Er hörte ein schwaches Knarren, gedämpft durch die Dielenbretter über ihnen.
So lautlos wie möglich griffen Anyi und Gol nach ihren Schuhen, ihren Rucksäcken und Lampen und folgten Cery in das Nebenzimmer, schlossen die Tür hinter sich und schoben eine alte Truhe vor die Tür. Cadia blieb mitten im Raum stehen, seufzte und ließ das Laken fallen, damit sie sich anziehen konnte. Sowohl Anyi als auch Gol wandten ihr schnell den Rücken zu.
»Was soll ich tun?«, flüsterte Cadia Cery zu.
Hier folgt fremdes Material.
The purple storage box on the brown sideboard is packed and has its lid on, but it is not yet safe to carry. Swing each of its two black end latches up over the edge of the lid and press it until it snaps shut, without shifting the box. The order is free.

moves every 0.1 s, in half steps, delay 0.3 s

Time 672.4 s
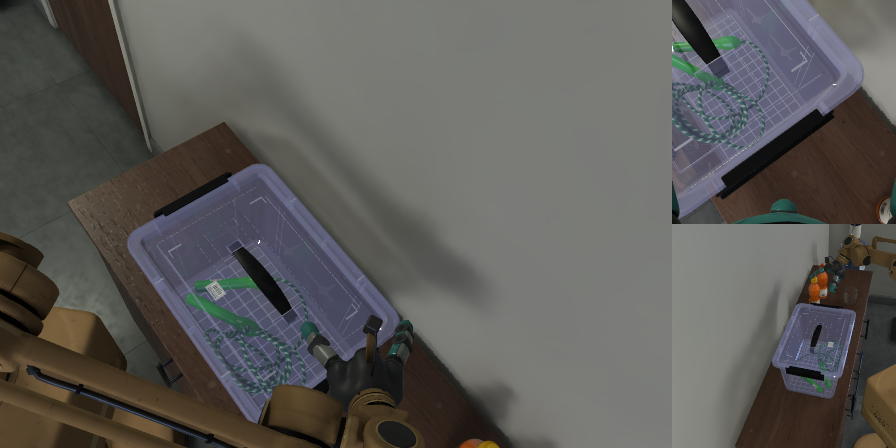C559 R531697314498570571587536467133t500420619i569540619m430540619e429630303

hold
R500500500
Er las den Rest seiner Kleider auf, griff nach Cadias Schlafzimmerlampe und überlegte. »Folge uns.«
Sie wirkte eher krank als aufgeregt, als sie durch die Falltür schlüpften, die zu der alten Straße der Diebe führte. Die Gänge hier waren mit Schutt gefüllt und nicht wirklich sicher. Dieser Teil des unterirdischen Netzwerks war vom Rest abgeschnitten worden, als der König eine nahe Straße wiederhergestellt und neue Häuser errichtet hatte, wo die alten Gebäude des Elendsviertels gestanden hatten. Obwohl es nicht ganz innerhalb der Grenzen seines Territoriums lag, hatte Cery einen alten Tunnelbauer dafür bezahlt, eine neue Zugangspassage auszuheben, hatte aber die verfallenen Teile so belassen, damit niemand in Versuchung geriet, sie zu benutzen. Es war ein praktischer Ort gewesen, um Dinge zu verstecken, wie gestohlene Waren und hier und da einen Leichnam.
Er hatte jedoch nie geplant, sich selbst hier zu verstecken. Cadia betrachtete den mit Schutt übersäten Gang mit einer Mischung aus Entsetzen und Neugier. Cery reichte ihr die Lampe und zeigte in eine Richtung.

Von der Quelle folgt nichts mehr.